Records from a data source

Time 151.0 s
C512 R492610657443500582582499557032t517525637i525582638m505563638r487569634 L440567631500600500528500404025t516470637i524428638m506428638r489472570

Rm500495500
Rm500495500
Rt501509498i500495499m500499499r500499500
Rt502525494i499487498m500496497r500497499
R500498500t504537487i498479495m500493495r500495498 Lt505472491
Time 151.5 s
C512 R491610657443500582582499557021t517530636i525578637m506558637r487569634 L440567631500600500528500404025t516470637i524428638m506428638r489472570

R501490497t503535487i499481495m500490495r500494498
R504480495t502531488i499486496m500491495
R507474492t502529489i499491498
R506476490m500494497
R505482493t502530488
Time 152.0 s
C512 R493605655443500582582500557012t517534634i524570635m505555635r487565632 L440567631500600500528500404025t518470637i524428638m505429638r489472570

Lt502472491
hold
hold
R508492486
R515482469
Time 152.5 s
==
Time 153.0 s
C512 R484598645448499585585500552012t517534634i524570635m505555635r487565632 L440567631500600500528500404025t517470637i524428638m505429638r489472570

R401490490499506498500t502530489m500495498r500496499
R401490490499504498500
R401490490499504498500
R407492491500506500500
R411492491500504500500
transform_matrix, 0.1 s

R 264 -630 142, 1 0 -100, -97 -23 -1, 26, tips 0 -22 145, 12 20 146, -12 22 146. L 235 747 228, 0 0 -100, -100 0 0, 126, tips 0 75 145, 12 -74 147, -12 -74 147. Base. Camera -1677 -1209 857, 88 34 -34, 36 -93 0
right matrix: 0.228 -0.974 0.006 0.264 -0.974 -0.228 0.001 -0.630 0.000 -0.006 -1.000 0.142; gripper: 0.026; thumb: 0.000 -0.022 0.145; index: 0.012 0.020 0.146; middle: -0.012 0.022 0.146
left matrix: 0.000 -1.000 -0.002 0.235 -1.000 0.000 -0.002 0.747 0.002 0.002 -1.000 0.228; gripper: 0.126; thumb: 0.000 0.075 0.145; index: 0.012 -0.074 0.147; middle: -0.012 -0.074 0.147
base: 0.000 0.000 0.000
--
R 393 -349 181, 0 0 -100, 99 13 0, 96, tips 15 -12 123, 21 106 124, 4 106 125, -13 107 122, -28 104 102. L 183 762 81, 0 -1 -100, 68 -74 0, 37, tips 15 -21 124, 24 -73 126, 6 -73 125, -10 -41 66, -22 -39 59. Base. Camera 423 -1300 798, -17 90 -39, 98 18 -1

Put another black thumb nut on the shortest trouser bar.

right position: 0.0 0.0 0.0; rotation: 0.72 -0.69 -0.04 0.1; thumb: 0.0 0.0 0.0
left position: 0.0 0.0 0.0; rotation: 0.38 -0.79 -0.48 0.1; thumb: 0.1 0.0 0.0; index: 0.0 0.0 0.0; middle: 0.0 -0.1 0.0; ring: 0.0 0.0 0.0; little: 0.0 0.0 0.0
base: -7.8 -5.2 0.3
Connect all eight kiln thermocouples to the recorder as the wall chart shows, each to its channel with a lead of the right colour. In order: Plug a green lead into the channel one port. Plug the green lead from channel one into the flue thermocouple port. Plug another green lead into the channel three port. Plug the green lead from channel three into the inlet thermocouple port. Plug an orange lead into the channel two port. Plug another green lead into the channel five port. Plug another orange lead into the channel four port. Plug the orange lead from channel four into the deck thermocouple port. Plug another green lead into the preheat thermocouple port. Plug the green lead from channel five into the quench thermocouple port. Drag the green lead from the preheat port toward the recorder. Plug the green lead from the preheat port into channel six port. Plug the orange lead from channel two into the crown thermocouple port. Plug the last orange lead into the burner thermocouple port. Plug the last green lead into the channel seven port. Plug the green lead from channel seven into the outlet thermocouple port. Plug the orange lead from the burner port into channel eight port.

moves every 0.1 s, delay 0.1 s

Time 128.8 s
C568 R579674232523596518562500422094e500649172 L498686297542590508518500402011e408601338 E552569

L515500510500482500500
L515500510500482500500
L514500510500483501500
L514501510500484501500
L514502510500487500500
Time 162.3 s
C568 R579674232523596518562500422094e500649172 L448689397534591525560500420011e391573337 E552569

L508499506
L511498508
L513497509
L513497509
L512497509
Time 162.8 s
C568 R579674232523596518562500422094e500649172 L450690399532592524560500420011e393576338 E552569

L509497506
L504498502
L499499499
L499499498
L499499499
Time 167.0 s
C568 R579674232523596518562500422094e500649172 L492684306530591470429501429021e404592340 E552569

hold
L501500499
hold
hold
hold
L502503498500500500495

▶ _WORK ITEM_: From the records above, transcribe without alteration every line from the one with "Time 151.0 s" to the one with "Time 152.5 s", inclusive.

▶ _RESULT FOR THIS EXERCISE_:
Time 151.0 s
C512 R492610657443500582582499557032t517525637i525582638m505563638r487569634 L440567631500600500528500404025t516470637i524428638m506428638r489472570

Rm500495500
Rm500495500
Rt501509498i500495499m500499499r500499500
Rt502525494i499487498m500496497r500497499
R500498500t504537487i498479495m500493495r500495498 Lt505472491
Time 151.5 s
C512 R491610657443500582582499557021t517530636i525578637m506558637r487569634 L440567631500600500528500404025t516470637i524428638m506428638r489472570

R501490497t503535487i499481495m500490495r500494498
R504480495t502531488i499486496m500491495
R507474492t502529489i499491498
R506476490m500494497
R505482493t502530488
Time 152.0 s
C512 R493605655443500582582500557012t517534634i524570635m505555635r487565632 L440567631500600500528500404025t518470637i524428638m505429638r489472570

Lt502472491
hold
hold
R508492486
R515482469
Time 152.5 s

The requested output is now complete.